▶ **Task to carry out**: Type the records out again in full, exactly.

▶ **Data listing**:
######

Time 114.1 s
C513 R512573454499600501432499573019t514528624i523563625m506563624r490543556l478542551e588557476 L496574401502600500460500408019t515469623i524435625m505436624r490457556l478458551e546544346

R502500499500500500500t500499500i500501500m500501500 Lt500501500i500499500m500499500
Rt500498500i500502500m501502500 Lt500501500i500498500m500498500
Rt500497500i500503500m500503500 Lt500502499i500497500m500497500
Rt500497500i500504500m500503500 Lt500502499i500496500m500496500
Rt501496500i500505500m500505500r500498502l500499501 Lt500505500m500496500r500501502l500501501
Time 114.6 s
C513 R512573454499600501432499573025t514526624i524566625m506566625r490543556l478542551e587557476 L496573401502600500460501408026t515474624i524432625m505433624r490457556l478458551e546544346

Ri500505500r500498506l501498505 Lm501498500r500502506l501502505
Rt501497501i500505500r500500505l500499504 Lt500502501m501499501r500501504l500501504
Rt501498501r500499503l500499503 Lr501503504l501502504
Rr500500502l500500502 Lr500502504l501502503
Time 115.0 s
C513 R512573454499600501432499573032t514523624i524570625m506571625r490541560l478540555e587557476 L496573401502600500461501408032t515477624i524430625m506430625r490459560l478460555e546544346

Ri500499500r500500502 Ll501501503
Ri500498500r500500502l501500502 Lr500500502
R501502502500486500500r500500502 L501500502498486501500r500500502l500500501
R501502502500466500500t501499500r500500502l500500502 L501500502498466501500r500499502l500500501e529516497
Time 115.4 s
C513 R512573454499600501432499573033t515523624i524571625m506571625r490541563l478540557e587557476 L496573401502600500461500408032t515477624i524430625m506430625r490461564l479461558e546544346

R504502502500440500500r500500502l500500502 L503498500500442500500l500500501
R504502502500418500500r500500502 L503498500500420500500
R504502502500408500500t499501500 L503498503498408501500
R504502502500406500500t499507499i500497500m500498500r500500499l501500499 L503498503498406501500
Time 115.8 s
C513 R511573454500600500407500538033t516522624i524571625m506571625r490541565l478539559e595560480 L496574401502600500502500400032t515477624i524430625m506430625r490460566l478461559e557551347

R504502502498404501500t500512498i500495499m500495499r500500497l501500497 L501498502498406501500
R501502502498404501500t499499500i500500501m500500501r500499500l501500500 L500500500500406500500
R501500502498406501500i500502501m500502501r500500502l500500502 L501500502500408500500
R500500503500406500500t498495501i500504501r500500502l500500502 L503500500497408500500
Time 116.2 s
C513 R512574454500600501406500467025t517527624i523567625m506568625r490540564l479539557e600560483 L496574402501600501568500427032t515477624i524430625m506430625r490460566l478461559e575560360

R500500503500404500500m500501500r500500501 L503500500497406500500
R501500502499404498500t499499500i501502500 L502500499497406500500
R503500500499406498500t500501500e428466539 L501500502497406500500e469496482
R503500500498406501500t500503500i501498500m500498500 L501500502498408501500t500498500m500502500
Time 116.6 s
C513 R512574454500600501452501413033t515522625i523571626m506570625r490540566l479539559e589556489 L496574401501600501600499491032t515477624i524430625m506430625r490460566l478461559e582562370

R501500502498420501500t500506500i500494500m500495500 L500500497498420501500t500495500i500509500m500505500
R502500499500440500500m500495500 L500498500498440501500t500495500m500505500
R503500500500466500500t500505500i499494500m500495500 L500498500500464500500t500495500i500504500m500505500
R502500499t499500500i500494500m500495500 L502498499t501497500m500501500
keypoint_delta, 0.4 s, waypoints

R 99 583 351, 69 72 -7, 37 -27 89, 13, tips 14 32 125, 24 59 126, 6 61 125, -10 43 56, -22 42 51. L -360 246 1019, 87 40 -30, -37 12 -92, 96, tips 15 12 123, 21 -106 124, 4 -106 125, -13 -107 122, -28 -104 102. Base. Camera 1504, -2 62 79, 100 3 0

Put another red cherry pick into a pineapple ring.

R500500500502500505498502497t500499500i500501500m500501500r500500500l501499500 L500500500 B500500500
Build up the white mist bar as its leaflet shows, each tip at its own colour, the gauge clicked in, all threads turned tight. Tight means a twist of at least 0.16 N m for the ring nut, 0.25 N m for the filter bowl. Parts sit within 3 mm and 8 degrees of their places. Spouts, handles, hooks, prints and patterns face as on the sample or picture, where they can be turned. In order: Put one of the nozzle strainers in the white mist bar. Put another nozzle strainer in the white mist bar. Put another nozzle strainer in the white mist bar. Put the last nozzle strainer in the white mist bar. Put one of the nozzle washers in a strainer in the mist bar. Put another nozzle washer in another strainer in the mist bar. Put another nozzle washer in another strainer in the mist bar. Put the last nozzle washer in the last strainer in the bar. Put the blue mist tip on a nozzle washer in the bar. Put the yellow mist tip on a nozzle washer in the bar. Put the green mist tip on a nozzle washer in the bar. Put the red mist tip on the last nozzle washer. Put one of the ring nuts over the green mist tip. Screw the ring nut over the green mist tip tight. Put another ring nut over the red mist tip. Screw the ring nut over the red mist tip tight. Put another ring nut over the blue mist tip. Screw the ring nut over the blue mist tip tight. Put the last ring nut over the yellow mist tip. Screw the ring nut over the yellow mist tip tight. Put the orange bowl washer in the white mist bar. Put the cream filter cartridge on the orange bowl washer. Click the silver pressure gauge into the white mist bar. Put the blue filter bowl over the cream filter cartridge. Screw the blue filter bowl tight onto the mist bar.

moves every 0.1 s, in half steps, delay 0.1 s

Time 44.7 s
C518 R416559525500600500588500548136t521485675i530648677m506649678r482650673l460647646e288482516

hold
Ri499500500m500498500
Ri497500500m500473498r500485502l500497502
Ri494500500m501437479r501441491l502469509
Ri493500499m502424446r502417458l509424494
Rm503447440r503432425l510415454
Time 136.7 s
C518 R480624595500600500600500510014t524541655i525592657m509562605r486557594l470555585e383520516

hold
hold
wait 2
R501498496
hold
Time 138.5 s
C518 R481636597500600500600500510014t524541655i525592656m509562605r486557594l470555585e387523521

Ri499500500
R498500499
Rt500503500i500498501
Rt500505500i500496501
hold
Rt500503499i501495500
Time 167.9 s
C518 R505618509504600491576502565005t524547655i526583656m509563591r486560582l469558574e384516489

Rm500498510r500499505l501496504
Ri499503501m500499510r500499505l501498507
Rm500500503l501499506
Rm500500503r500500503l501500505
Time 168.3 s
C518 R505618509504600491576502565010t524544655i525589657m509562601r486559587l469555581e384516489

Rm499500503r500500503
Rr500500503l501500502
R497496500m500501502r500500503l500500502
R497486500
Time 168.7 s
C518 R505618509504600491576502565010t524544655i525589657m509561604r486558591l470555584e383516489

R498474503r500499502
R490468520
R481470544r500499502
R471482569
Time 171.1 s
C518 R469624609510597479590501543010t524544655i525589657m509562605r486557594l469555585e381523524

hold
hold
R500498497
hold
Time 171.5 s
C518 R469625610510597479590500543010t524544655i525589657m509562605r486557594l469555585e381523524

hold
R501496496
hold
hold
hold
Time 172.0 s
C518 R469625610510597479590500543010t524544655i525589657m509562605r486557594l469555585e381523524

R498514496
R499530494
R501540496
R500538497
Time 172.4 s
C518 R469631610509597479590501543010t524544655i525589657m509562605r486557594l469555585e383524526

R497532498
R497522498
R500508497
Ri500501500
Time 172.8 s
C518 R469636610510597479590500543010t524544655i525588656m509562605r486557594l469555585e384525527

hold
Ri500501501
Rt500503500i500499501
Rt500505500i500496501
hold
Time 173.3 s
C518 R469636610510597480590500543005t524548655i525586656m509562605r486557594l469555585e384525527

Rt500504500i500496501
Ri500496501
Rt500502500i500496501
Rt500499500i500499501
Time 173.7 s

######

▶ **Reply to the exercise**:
Time 114.1 s
C513 R512573454499600501432499573019t514528624i523563625m506563624r490543556l478542551e588557476 L496574401502600500460500408019t515469623i524435625m505436624r490457556l478458551e546544346

R502500499500500500500t500499500i500501500m500501500 Lt500501500i500499500m500499500
Rt500498500i500502500m501502500 Lt500501500i500498500m500498500
Rt500497500i500503500m500503500 Lt500502499i500497500m500497500
Rt500497500i500504500m500503500 Lt500502499i500496500m500496500
Rt501496500i500505500m500505500r500498502l500499501 Lt500505500m500496500r500501502l500501501
Time 114.6 s
C513 R512573454499600501432499573025t514526624i524566625m506566625r490543556l478542551e587557476 L496573401502600500460501408026t515474624i524432625m505433624r490457556l478458551e546544346

Ri500505500r500498506l501498505 Lm501498500r500502506l501502505
Rt501497501i500505500r500500505l500499504 Lt500502501m501499501r500501504l500501504
Rt501498501r500499503l500499503 Lr501503504l501502504
Rr500500502l500500502 Lr500502504l501502503
Time 115.0 s
C513 R512573454499600501432499573032t514523624i524570625m506571625r490541560l478540555e587557476 L496573401502600500461501408032t515477624i524430625m506430625r490459560l478460555e546544346

Ri500499500r500500502 Ll501501503
Ri500498500r500500502l501500502 Lr500500502
R501502502500486500500r500500502 L501500502498486501500r500500502l500500501
R501502502500466500500t501499500r500500502l500500502 L501500502498466501500r500499502l500500501e529516497
Time 115.4 s
C513 R512573454499600501432499573033t515523624i524571625m506571625r490541563l478540557e587557476 L496573401502600500461500408032t515477624i524430625m506430625r490461564l479461558e546544346

R504502502500440500500r500500502l500500502 L503498500500442500500l500500501
R504502502500418500500r500500502 L503498500500420500500
R504502502500408500500t499501500 L503498503498408501500
R504502502500406500500t499507499i500497500m500498500r500500499l501500499 L503498503498406501500
Time 115.8 s
C513 R511573454500600500407500538033t516522624i524571625m506571625r490541565l478539559e595560480 L496574401502600500502500400032t515477624i524430625m506430625r490460566l478461559e557551347

R504502502498404501500t500512498i500495499m500495499r500500497l501500497 L501498502498406501500
R501502502498404501500t499499500i500500501m500500501r500499500l501500500 L500500500500406500500
R501500502498406501500i500502501m500502501r500500502l500500502 L501500502500408500500
R500500503500406500500t498495501i500504501r500500502l500500502 L503500500497408500500
Time 116.2 s
C513 R512574454500600501406500467025t517527624i523567625m506568625r490540564l479539557e600560483 L496574402501600501568500427032t515477624i524430625m506430625r490460566l478461559e575560360

R500500503500404500500m500501500r500500501 L503500500497406500500
R501500502499404498500t499499500i501502500 L502500499497406500500
R503500500499406498500t500501500e428466539 L501500502497406500500e469496482
R503500500498406501500t500503500i501498500m500498500 L501500502498408501500t500498500m500502500
Time 116.6 s
C513 R512574454500600501452501413033t515522625i523571626m506570625r490540566l479539559e589556489 L496574401501600501600499491032t515477624i524430625m506430625r490460566l478461559e582562370

R501500502498420501500t500506500i500494500m500495500 L500500497498420501500t500495500i500509500m500505500
R502500499500440500500m500495500 L500498500498440501500t500495500m500505500
R503500500500466500500t500505500i499494500m500495500 L500498500500464500500t500495500i500504500m500505500
R502500499t499500500i500494500m500495500 L502498499t501497500m500501500
keypoint_delta, 0.4 s, waypoints

R 99 583 351, 69 72 -7, 37 -27 89, 13, tips 14 32 125, 24 59 126, 6 61 125, -10 43 56, -22 42 51. L -360 246 1019, 87 40 -30, -37 12 -92, 96, tips 15 12 123, 21 -106 124, 4 -106 125, -13 -107 122, -28 -104 102. Base. Camera 1504, -2 62 79, 100 3 0

Put another red cherry pick into a pineapple ring.

R500500500502500505498502497t500499500i500501500m500501500r500500500l501499500 L500500500 B500500500
Build up the white mist bar as its leaflet shows, each tip at its own colour, the gauge clicked in, all threads turned tight. Tight means a twist of at least 0.16 N m for the ring nut, 0.25 N m for the filter bowl. Parts sit within 3 mm and 8 degrees of their places. Spouts, handles, hooks, prints and patterns face as on the sample or picture, where they can be turned. In order: Put one of the nozzle strainers in the white mist bar. Put another nozzle strainer in the white mist bar. Put another nozzle strainer in the white mist bar. Put the last nozzle strainer in the white mist bar. Put one of the nozzle washers in a strainer in the mist bar. Put another nozzle washer in another strainer in the mist bar. Put another nozzle washer in another strainer in the mist bar. Put the last nozzle washer in the last strainer in the bar. Put the blue mist tip on a nozzle washer in the bar. Put the yellow mist tip on a nozzle washer in the bar. Put the green mist tip on a nozzle washer in the bar. Put the red mist tip on the last nozzle washer. Put one of the ring nuts over the green mist tip. Screw the ring nut over the green mist tip tight. Put another ring nut over the red mist tip. Screw the ring nut over the red mist tip tight. Put another ring nut over the blue mist tip. Screw the ring nut over the blue mist tip tight. Put the last ring nut over the yellow mist tip. Screw the ring nut over the yellow mist tip tight. Put the orange bowl washer in the white mist bar. Put the cream filter cartridge on the orange bowl washer. Click the silver pressure gauge into the white mist bar. Put the blue filter bowl over the cream filter cartridge. Screw the blue filter bowl tight onto the mist bar.

moves every 0.1 s, in half steps, delay 0.1 s

Time 44.7 s
C518 R416559525500600500588500548136t521485675i530648677m506649678r482650673l460647646e288482516

hold
Ri499500500m500498500
Ri497500500m500473498r500485502l500497502
Ri494500500m501437479r501441491l502469509
Ri493500499m502424446r502417458l509424494
Rm503447440r503432425l510415454
Time 136.7 s
C518 R480624595500600500600500510014t524541655i525592657m509562605r486557594l470555585e383520516

hold
hold
wait 2
R501498496
hold
Time 138.5 s
C518 R481636597500600500600500510014t524541655i525592656m509562605r486557594l470555585e387523521

Ri499500500
R498500499
Rt500503500i500498501
Rt500505500i500496501
hold
Rt500503499i501495500
Time 167.9 s
C518 R505618509504600491576502565005t524547655i526583656m509563591r486560582l469558574e384516489

Rm500498510r500499505l501496504
Ri499503501m500499510r500499505l501498507
Rm500500503l501499506
Rm500500503r500500503l501500505
Time 168.3 s
C518 R505618509504600491576502565010t524544655i525589657m509562601r486559587l469555581e384516489

Rm499500503r500500503
Rr500500503l501500502
R497496500m500501502r500500503l500500502
R497486500
Time 168.7 s
C518 R505618509504600491576502565010t524544655i525589657m509561604r486558591l470555584e383516489

R498474503r500499502
R490468520
R481470544r500499502
R471482569
Time 171.1 s
C518 R469624609510597479590501543010t524544655i525589657m509562605r486557594l469555585e381523524

hold
hold
R500498497
hold
Time 171.5 s
C518 R469625610510597479590500543010t524544655i525589657m509562605r486557594l469555585e381523524

hold
R501496496
hold
hold
hold
Time 172.0 s
C518 R469625610510597479590500543010t524544655i525589657m509562605r486557594l469555585e381523524

R498514496
R499530494
R501540496
R500538497
Time 172.4 s
C518 R469631610509597479590501543010t524544655i525589657m509562605r486557594l469555585e383524526

R497532498
R497522498
R500508497
Ri500501500
Time 172.8 s
C518 R469636610510597479590500543010t524544655i525588656m509562605r486557594l469555585e384525527

hold
Ri500501501
Rt500503500i500499501
Rt500505500i500496501
hold
Time 173.3 s
C518 R469636610510597480590500543005t524548655i525586656m509562605r486557594l469555585e384525527

Rt500504500i500496501
Ri500496501
Rt500502500i500496501
Rt500499500i500499501
Time 173.7 s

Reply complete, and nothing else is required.